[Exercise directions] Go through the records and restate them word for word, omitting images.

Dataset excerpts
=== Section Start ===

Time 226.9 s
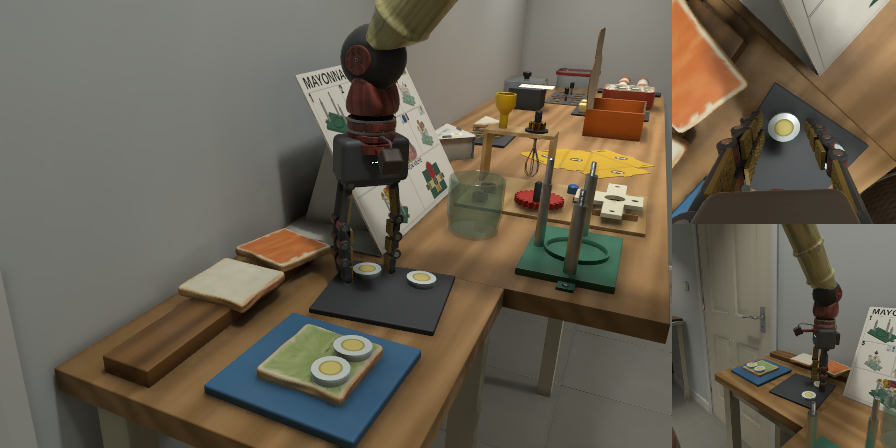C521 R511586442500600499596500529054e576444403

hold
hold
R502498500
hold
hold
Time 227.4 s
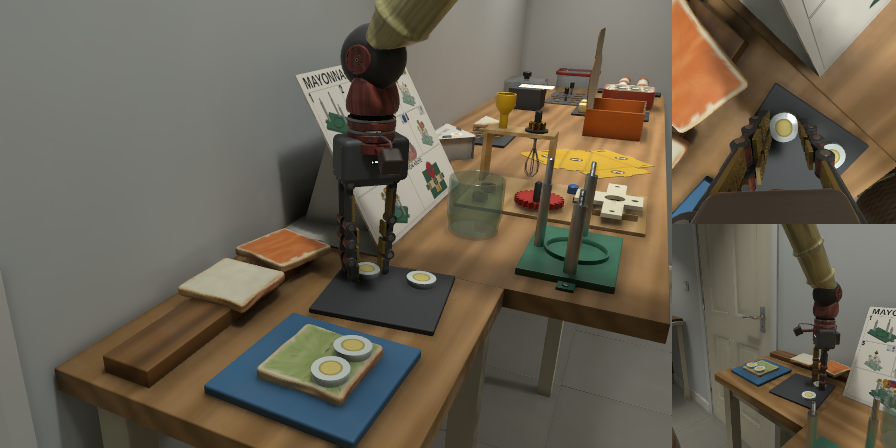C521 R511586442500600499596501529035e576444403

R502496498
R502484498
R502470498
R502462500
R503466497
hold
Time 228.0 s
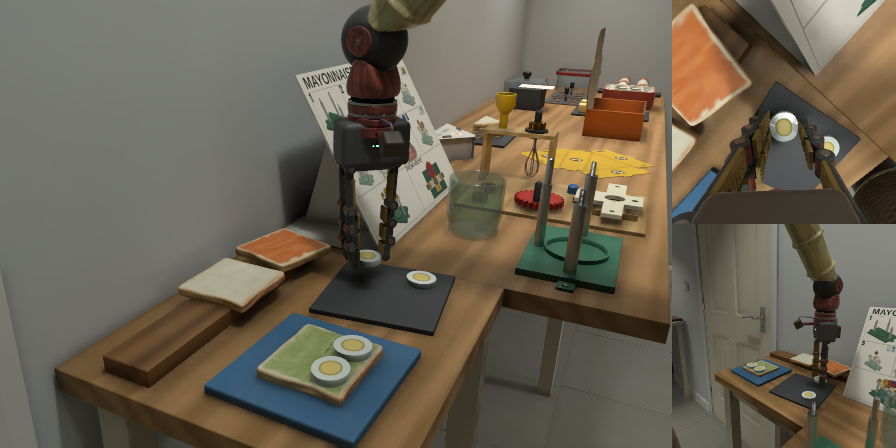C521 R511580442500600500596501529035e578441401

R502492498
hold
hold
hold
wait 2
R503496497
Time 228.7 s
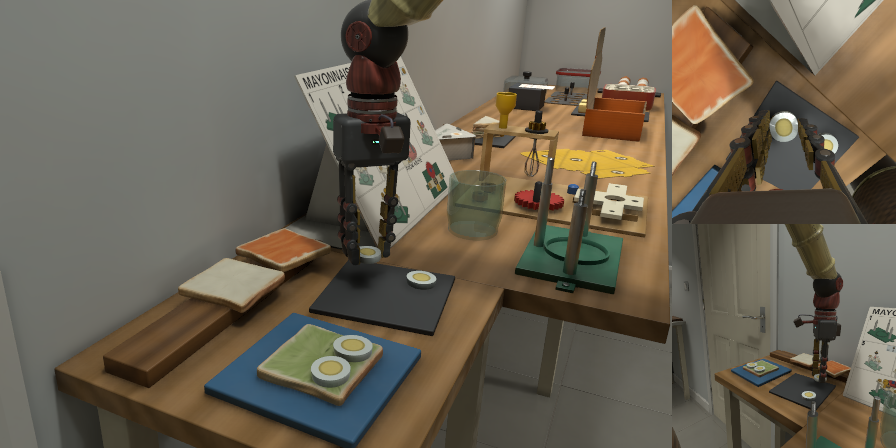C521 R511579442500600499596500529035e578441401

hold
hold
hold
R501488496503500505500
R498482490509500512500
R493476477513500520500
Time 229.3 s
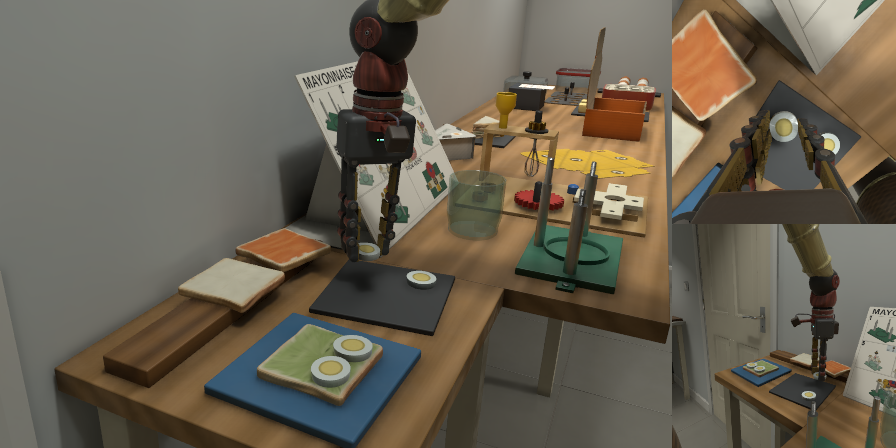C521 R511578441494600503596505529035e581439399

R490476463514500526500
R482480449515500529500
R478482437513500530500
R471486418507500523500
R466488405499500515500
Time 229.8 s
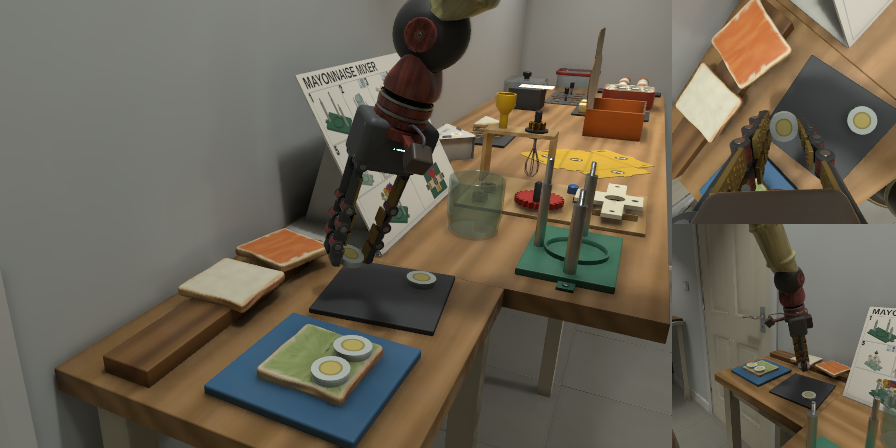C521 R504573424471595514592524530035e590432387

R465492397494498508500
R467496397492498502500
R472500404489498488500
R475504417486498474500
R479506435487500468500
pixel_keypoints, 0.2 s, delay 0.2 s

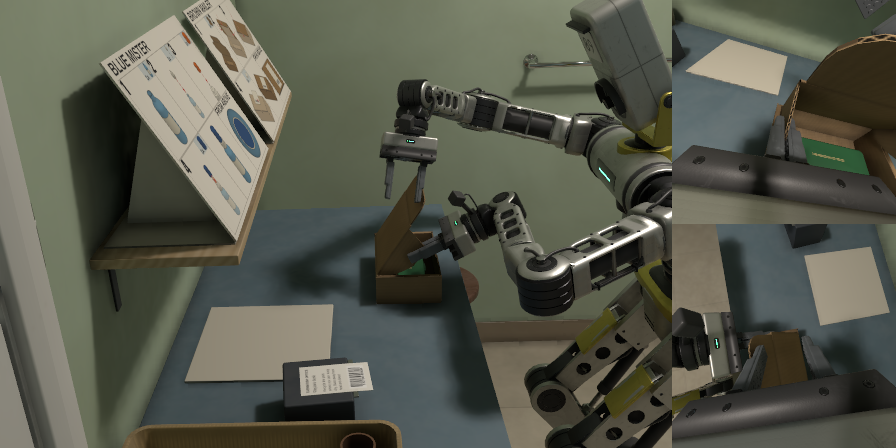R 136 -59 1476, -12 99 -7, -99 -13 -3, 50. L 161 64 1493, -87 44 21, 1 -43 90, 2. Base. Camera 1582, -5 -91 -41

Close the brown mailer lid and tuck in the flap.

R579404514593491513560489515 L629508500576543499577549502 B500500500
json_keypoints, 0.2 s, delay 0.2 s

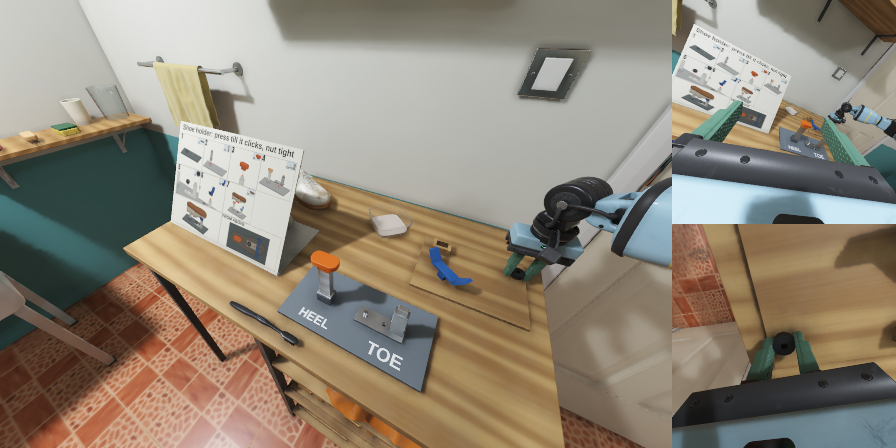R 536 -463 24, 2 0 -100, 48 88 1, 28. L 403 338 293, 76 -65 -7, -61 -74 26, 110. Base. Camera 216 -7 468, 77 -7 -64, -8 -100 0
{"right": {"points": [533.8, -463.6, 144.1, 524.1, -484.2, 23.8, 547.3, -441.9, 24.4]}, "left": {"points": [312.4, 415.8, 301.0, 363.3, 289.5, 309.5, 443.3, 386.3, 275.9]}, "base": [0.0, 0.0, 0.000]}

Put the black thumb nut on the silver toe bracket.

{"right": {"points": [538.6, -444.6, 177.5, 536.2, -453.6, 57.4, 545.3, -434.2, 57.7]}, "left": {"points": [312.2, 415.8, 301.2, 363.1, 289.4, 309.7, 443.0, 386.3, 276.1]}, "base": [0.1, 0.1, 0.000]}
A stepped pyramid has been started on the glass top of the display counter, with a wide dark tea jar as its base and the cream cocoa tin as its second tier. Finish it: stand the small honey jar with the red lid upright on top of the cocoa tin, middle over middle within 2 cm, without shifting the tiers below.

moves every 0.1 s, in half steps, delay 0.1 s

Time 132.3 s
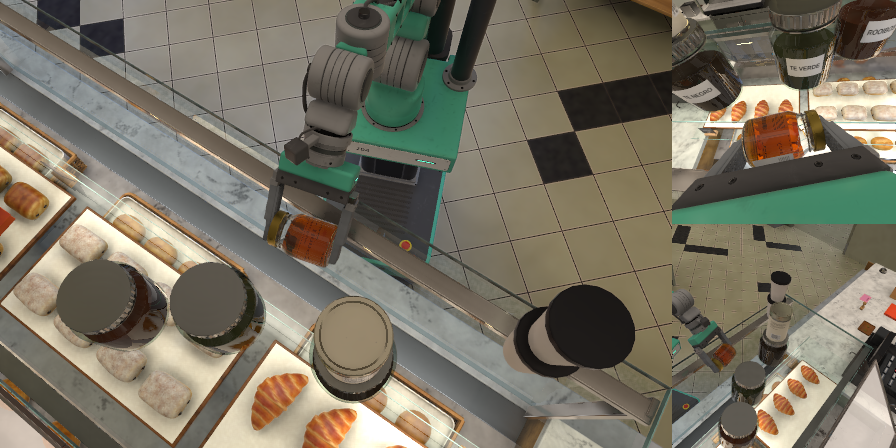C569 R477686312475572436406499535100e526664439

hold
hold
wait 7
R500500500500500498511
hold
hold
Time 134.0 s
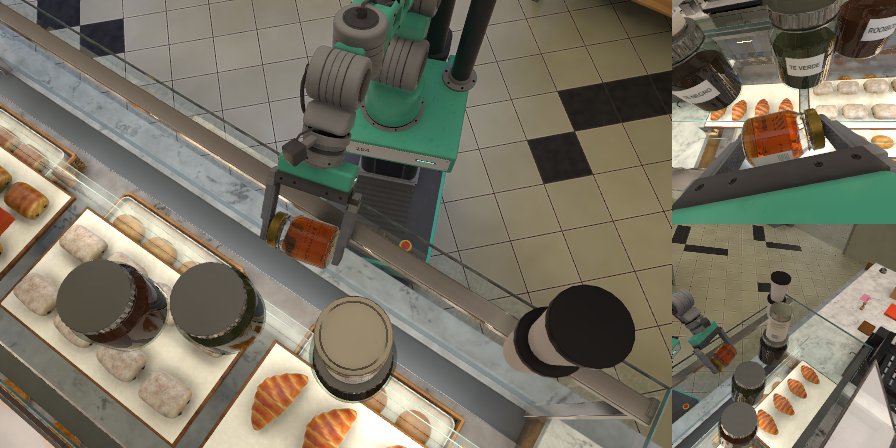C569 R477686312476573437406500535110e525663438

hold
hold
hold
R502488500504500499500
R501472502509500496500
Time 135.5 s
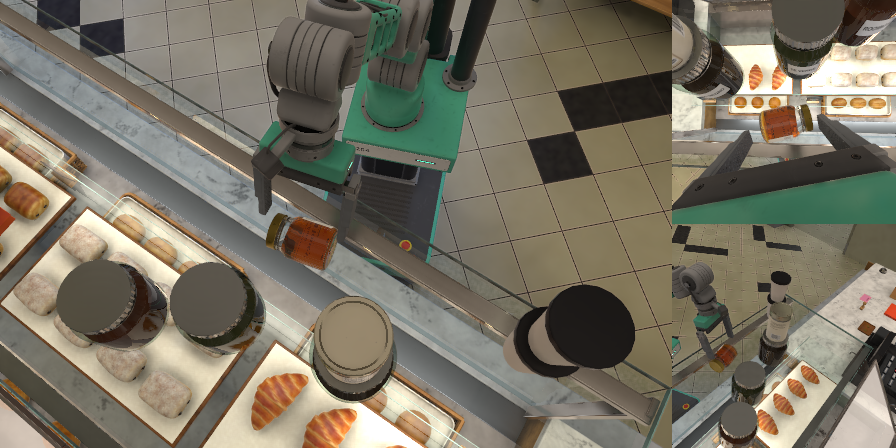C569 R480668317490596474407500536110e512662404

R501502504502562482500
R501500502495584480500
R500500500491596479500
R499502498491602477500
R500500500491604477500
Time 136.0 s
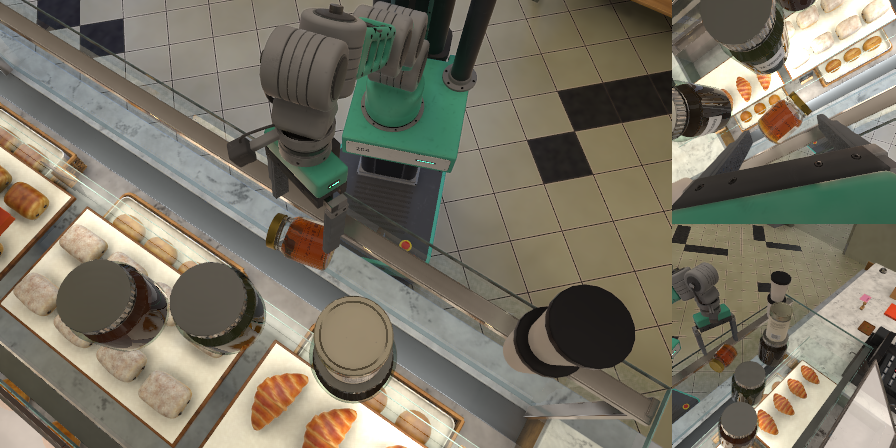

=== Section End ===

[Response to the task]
Time 226.9 s
C521 R511586442500600499596500529054e576444403

hold
hold
R502498500
hold
hold
Time 227.4 s
C521 R511586442500600499596501529035e576444403

R502496498
R502484498
R502470498
R502462500
R503466497
hold
Time 228.0 s
C521 R511580442500600500596501529035e578441401

R502492498
hold
hold
hold
wait 2
R503496497
Time 228.7 s
C521 R511579442500600499596500529035e578441401

hold
hold
hold
R501488496503500505500
R498482490509500512500
R493476477513500520500
Time 229.3 s
C521 R511578441494600503596505529035e581439399

R490476463514500526500
R482480449515500529500
R478482437513500530500
R471486418507500523500
R466488405499500515500
Time 229.8 s
C521 R504573424471595514592524530035e590432387

R465492397494498508500
R467496397492498502500
R472500404489498488500
R475504417486498474500
R479506435487500468500
pixel_keypoints, 0.2 s, delay 0.2 s

R 136 -59 1476, -12 99 -7, -99 -13 -3, 50. L 161 64 1493, -87 44 21, 1 -43 90, 2. Base. Camera 1582, -5 -91 -41

Close the brown mailer lid and tuck in the flap.

R579404514593491513560489515 L629508500576543499577549502 B500500500
json_keypoints, 0.2 s, delay 0.2 s

R 536 -463 24, 2 0 -100, 48 88 1, 28. L 403 338 293, 76 -65 -7, -61 -74 26, 110. Base. Camera 216 -7 468, 77 -7 -64, -8 -100 0
{"right": {"points": [533.8, -463.6, 144.1, 524.1, -484.2, 23.8, 547.3, -441.9, 24.4]}, "left": {"points": [312.4, 415.8, 301.0, 363.3, 289.5, 309.5, 443.3, 386.3, 275.9]}, "base": [0.0, 0.0, 0.000]}

Put the black thumb nut on the silver toe bracket.

{"right": {"points": [538.6, -444.6, 177.5, 536.2, -453.6, 57.4, 545.3, -434.2, 57.7]}, "left": {"points": [312.2, 415.8, 301.2, 363.1, 289.4, 309.7, 443.0, 386.3, 276.1]}, "base": [0.1, 0.1, 0.000]}
A stepped pyramid has been started on the glass top of the display counter, with a wide dark tea jar as its base and the cream cocoa tin as its second tier. Finish it: stand the small honey jar with the red lid upright on top of the cocoa tin, middle over middle within 2 cm, without shifting the tiers below.

moves every 0.1 s, in half steps, delay 0.1 s

Time 132.3 s
C569 R477686312475572436406499535100e526664439

hold
hold
wait 7
R500500500500500498511
hold
hold
Time 134.0 s
C569 R477686312476573437406500535110e525663438

hold
hold
hold
R502488500504500499500
R501472502509500496500
Time 135.5 s
C569 R480668317490596474407500536110e512662404

R501502504502562482500
R501500502495584480500
R500500500491596479500
R499502498491602477500
R500500500491604477500
Time 136.0 s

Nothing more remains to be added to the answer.